[<prev] [next>] [<thread-prev] [thread-next>] [day] [month] [year] [list]
Message-ID: <loom.20130522T180718-104@post.gmane.org>
Date: Wed, 22 May 2013 16:29:09 +0000 (UTC)
From: Alex Williamson <alex.williamson@...hat.com>
To: netdev@...r.kernel.org
Subject: Re: [PATCH net-next 20/22] sfc: reuse pages to avoid DMA mapping/unmapping costs
Ben Hutchings <bhutchings <at> solarflare.com> writes:
>
> From: Daniel Pieczko <dpieczko <at> solarflare.com>
>
> On POWER systems, DMA mapping/unmapping operations are very expensive.

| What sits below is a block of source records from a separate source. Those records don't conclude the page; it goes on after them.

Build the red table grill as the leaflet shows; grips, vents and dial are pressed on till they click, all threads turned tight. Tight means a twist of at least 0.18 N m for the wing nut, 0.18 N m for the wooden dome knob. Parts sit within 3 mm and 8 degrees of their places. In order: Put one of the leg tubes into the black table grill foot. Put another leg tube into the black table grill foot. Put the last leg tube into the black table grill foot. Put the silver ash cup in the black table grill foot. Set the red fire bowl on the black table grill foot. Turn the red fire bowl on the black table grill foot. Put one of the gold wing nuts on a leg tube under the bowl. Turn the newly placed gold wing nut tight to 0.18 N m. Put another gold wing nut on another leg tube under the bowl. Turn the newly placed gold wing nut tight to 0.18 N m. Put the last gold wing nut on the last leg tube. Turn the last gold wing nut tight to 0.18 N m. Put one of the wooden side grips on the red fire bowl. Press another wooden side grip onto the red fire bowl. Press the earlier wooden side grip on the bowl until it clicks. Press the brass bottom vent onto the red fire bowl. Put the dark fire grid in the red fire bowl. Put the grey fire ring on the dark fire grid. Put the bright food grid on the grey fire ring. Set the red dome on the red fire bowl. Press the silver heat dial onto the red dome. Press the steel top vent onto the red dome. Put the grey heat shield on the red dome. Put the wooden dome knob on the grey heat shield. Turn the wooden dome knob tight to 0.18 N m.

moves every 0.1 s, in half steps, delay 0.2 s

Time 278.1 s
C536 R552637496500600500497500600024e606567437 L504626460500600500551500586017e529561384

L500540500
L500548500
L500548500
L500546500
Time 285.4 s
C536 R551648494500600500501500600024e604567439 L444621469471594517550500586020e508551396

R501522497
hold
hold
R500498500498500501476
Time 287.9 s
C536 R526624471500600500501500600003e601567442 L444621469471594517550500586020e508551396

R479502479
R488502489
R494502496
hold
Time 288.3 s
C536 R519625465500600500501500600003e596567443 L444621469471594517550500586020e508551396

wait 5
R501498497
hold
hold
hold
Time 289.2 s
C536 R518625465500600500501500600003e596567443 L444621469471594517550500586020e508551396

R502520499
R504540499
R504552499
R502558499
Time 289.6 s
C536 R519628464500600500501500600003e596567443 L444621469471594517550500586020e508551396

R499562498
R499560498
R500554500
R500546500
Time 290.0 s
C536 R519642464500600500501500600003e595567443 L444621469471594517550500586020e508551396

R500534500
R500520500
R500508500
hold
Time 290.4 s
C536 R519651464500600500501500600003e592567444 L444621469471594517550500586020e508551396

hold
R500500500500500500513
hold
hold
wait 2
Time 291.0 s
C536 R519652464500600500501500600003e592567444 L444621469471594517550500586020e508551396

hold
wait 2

> These changes reduce these costs by trying to reuse DMA mapped pages.
>
> After all the buffers associated with a page have been processed and
> passed up, the page is placed into a ring (if there is room). For
> each page that is required for a refill operation, a page in the ring
> is examined to determine if its page count has fallen to 1, ie. the
> kernel has released its reference to these packets. If this is the
> case, the page can be immediately added back into the RX descriptor
> ring, without having to re-map it for DMA.
>
> If the kernel is still holding a reference to this page, it is removed
> from the ring and unmapped for DMA. Then a new page, which can
> immediately be used by RX buffers in the descriptor ring, is allocated
> and DMA mapped.
>
> The time a page needs to spend in the recycle ring before the kernel
> has released its page references is based on the number of buffers
> that use this page. As large pages can hold more RX buffers, the RX
> recycle ring can be shorter. This reduces memory usage on POWER
> systems, while maintaining the performance gain achieved by recycling
> pages, following the driver change to pack more than two RX buffers
> into large pages.
>
> When an IOMMU is not present, the recycle ring can be small to reduce
> memory usage, since DMA mapping operations are inexpensive.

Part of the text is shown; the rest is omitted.